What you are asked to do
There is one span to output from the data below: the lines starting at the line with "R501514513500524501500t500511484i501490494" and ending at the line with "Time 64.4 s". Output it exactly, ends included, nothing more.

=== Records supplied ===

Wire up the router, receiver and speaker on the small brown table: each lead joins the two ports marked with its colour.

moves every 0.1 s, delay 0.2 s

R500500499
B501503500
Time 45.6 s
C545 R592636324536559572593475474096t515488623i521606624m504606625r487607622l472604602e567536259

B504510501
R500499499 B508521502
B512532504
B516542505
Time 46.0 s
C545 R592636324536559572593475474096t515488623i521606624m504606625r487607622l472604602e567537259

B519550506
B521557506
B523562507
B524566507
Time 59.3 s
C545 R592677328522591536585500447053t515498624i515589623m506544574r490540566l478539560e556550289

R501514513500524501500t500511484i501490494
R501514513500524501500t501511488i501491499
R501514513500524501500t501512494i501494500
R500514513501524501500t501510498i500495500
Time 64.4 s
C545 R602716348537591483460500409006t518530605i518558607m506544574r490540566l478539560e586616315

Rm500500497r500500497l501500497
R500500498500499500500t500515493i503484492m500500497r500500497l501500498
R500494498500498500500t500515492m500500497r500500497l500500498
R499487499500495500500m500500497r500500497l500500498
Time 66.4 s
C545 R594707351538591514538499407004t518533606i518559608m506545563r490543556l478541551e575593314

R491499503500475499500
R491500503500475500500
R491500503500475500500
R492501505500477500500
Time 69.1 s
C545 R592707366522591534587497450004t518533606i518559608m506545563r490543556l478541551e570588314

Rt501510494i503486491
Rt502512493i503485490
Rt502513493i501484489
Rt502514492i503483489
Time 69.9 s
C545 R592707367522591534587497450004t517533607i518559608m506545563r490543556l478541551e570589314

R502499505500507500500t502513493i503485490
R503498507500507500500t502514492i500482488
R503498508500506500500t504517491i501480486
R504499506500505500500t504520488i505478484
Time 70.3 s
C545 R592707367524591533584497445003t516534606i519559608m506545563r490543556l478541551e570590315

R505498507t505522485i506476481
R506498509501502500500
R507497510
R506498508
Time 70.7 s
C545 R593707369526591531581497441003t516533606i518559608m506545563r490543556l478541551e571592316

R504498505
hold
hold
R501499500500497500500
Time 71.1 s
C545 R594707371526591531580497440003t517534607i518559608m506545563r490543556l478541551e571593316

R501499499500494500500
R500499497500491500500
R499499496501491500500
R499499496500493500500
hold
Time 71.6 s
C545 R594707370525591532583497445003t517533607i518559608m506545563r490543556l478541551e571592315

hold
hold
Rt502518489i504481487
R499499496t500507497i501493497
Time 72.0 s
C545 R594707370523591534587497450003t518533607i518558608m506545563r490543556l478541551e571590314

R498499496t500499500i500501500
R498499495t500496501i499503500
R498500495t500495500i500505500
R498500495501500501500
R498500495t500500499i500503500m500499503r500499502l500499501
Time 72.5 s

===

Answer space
R501514513500524501500t500511484i501490494
R501514513500524501500t501511488i501491499
R501514513500524501500t501512494i501494500
R500514513501524501500t501510498i500495500
Time 64.4 s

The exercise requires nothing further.